Local pulse refers to the ripple of the disk on all shared devices. In this mode, the pulse starts during mounting and stops during unmounting. This is just right for small storages.
```
/dev/drbd0 /srv ocfs2 defaults,noauto,heartbeat=local 0 0
```
<center>
Figure 13 - Result
Figure 14 - Simple example
</center>
In general, it is categorically not recommended to use two node primaries without a quorum (there is a chance to resolve some split-brain scenarios automatically in the quorum, in the case of exclusively two primaries, manual intervention will be required). However, this significantly increases the availability of storage, allowing two nodes to use it at the same time. And the risk that a split brain will happen in such a small storage is likely only possible in the event of a [network failure](https://serverfault.com/questions/485545/dual-primary-ocfs2-drbd-encountered-split-brain-is-recovery-always-going-to-be), which is quite realistic to solve with several independent network connections.
## Task 4 - Questions
:::info
Explain what is fault tolerance and high availability
:::
Fault tolerance - this is an environment in which service is not interrupted, but the cost of such service is much higher then usual systems.

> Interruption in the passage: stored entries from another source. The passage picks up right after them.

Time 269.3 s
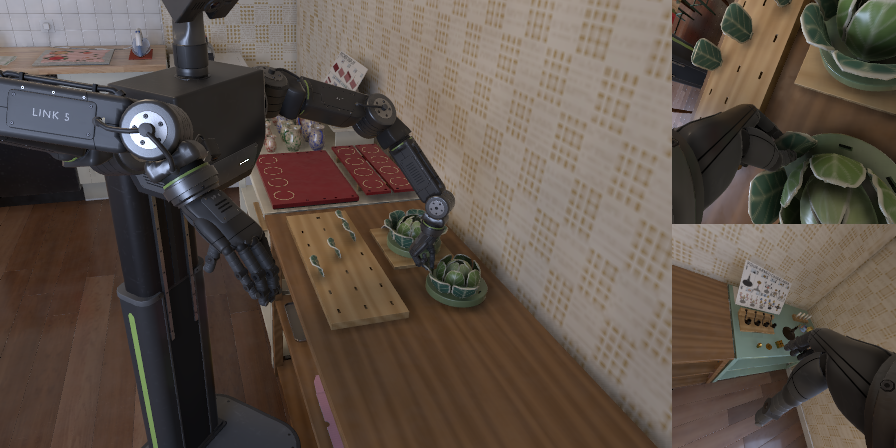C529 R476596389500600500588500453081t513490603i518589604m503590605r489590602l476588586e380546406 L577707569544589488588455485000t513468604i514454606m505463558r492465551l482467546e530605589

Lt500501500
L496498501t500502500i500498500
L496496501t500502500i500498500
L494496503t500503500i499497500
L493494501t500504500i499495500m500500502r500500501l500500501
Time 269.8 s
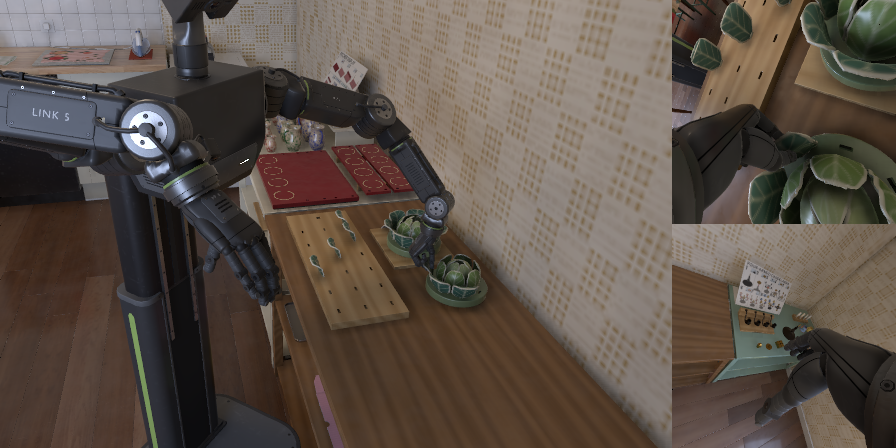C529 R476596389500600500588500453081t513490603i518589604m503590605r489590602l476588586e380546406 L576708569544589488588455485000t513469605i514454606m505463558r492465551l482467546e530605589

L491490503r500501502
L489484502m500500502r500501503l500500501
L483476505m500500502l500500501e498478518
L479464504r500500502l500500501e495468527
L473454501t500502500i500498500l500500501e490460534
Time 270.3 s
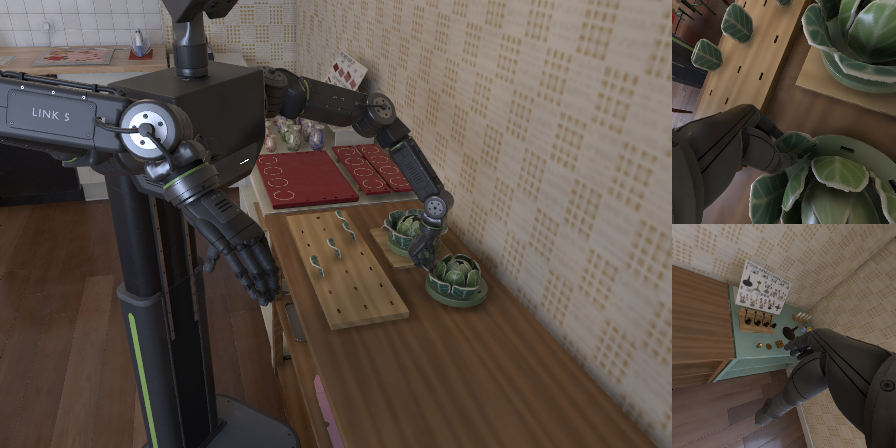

High availability - this is an environment has a minimal service interruption.
Many services are willing to absorb a small amount of downtime with high availability rather than pay the much higher cost of providing fault tolerance.
:::info
What is a split-brain situation?
:::
Split brain is a situation where, due to temporary failure of all network links between cluster nodes, and possibly due to intervention by a cluster management software or human error, both nodes switched to the Primary role while disconnected. This is a potentially harmful state, as it implies that modifications to the data might have been made on either node, without having been replicated to the peer. Thus, it is likely in this situation that two diverging sets of data have been created, which cannot be trivially merged.
:::info
What are the advantages and disadvantages of clustered filesystems?
:::
Advantages:
* Cluster file systems provide increased resource availability (if one of the nodes fails, other nodes are available that can be used, providing access to the necessary data without downtime).
* A cluster file system can distribute projects and data to different nodes to create the desired configuration.
* Performance increases because multiple server nodes provide more computing power.
* The ability to balance the load on the hardware by sharing the work of servicing multiple application clients.
Disadvantages:
* Concurrency control becomes a problem when multiple people or clients access the same file or block and want to update it.
* Remote access requires additional costs due to the distributed structure.
* Failure of disk hardware or a given storage node in a cluster can create a single point of failure, which can lead to data loss or unavailability (solved by data replication, for example).
# Backup
## Task 1 - Take a pick
:::info
Choose any tool from the list below: **Borg**
:::
## Task 2 - Configuration & Testing
:::info
Create 2 VMs (server and client), install and configure OS (please check the list of supported OS for your solution).
Configure your solution: install necessary packets, edit the configuration.
Create a repo on the backup server which will be used to store your backups.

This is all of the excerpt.